Power analysis for rare variant studies

I recently came across SEQPower, a tool which “provides statistical power analysis and sample size estimation for sequence-based association studies”.

For my interests, one of the more interesting applications is trying to figure out the power from a study that samples from the extreme values of a quantitative trait distribution. Here I’m looking at rare variants (MAF < 0.01). The packaging of SEQPower could use a little more explanation, but basically you can download one of two formats: a heavy duty version and a lite version. The heavy duty version gives you the tools to generate random samples. The lite version will run using pre-generated random samples. These are the files that look like

  • AfricanAmericanEVS6500.sfs
  • EuropeanAmericanEVS6500.sfs
  • EuropeanGazaveModel.sfs

I think the .sfs designates site specific frequencies or something like that. We could probably figure that out by looking through the authors other works. Incidentally, this project has Susan Leal’s name on it, who gets credit for an early foray into these collapsing methods (ie CMC).

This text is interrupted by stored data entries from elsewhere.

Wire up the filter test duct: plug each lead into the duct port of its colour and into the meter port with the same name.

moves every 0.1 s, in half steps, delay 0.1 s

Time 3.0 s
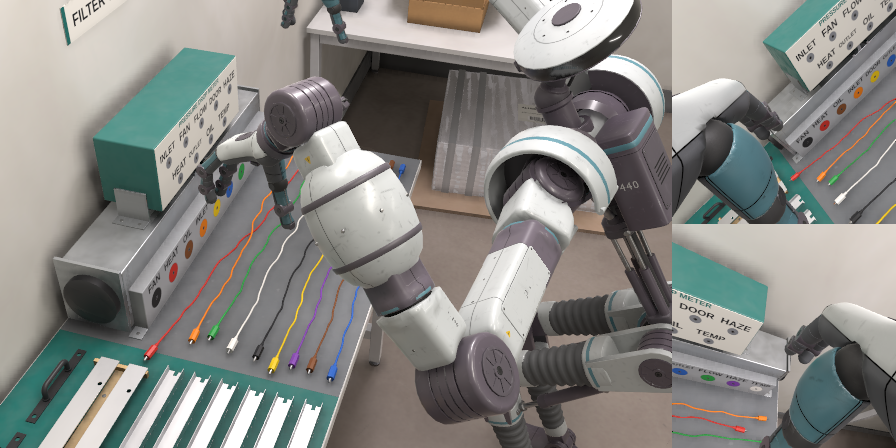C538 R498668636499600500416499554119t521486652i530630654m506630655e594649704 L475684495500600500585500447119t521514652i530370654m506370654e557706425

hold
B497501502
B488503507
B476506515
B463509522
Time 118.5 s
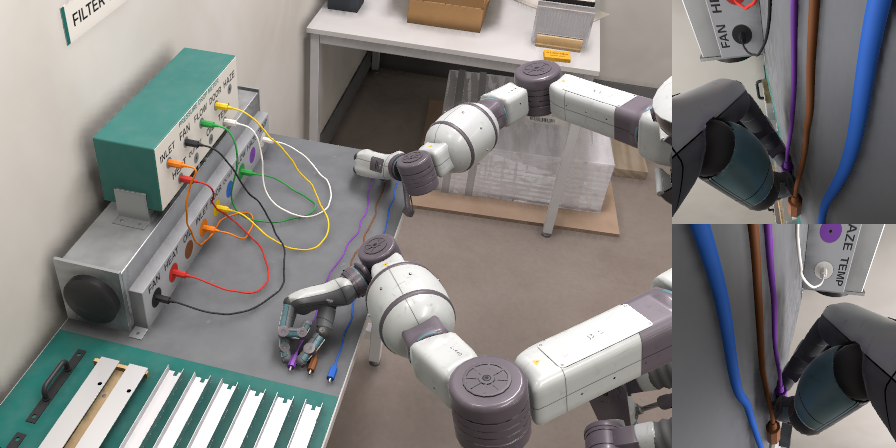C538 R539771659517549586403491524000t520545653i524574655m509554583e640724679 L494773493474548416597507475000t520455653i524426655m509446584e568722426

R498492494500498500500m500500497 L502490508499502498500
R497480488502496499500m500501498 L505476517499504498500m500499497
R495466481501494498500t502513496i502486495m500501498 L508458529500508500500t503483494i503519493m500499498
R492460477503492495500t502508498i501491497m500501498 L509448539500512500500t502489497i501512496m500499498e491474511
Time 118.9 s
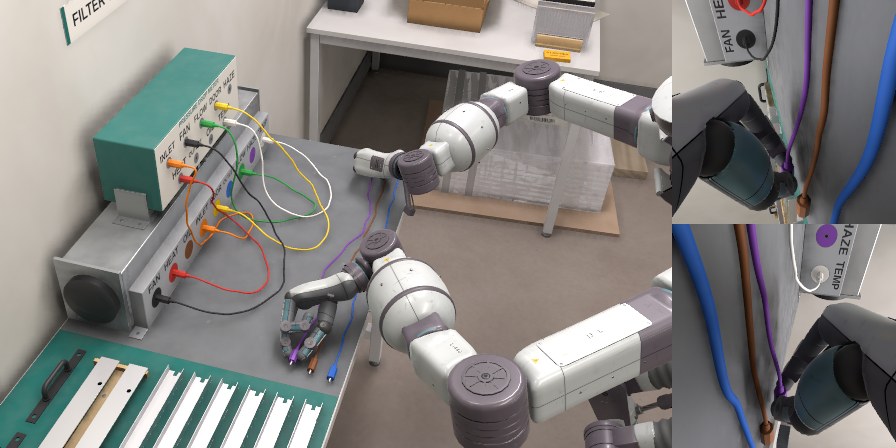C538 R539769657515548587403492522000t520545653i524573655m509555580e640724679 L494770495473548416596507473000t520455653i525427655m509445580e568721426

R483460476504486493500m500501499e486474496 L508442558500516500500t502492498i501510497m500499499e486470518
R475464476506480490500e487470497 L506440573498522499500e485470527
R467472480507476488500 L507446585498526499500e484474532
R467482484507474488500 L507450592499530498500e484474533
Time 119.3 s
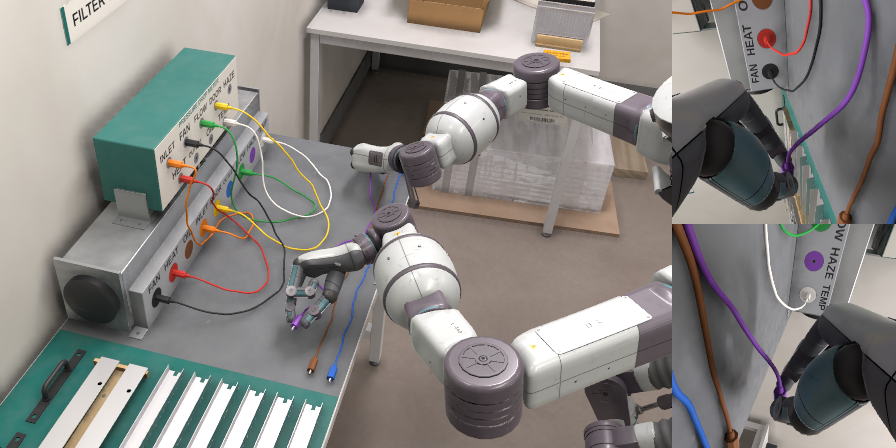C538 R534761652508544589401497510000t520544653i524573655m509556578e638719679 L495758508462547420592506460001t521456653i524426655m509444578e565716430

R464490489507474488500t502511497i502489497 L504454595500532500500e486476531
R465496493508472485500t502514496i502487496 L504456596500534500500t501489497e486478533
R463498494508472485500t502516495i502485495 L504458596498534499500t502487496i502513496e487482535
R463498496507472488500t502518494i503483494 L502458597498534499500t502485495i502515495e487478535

There are several illustrations in the documentation once you figure them out. But taking the top/bottom 10% this is what I used

~/bin/spower ELNR data/EuropeanAmericanEVS6500.sfs
--sample_size 1000 -p1 0.5
--meanshift_rare_detrimental 0.5
--QT_threshold 0.1 0.9
--method "CollapseQt --alternative 2"
-r 5000 -j 24 -l 1 -o extreme10

This is explained as follows:

  • run the extreme phenotyping option (ELNR)
  • use the EuropeanAmericanEVS6500 file in the data/ subdir
  • sample 1000 indiv from the 2 extremes (equiv to 500 from top 10%, 500 from bottom 10%)
  • meanshift_rare_detrimental how much does the rare variant move the phenotypic mean from the baseline. Units are interms of standard deviations, so we’re asking for at 0.5 SD shift here. Is that big?
  • p1 means assume we can sample until we get 500 ppl per tail. 50% means 50% from each tail. . There’s a different way to sample from tails (ie. given 1000, take top and bottom 10% but that’s different than this).
  • generate 5000 replicates. Default is 1.
  • -j 24 means to use 24 CPUs. I am using a heavy duty machine for this example
  • -l 1 means to limit to the first observation. In the data file, there might be more than one observation per variant, so tells us to use the first
  • -o extreme10 will create output files named extreme10.csv, extreme10.loci.csv, …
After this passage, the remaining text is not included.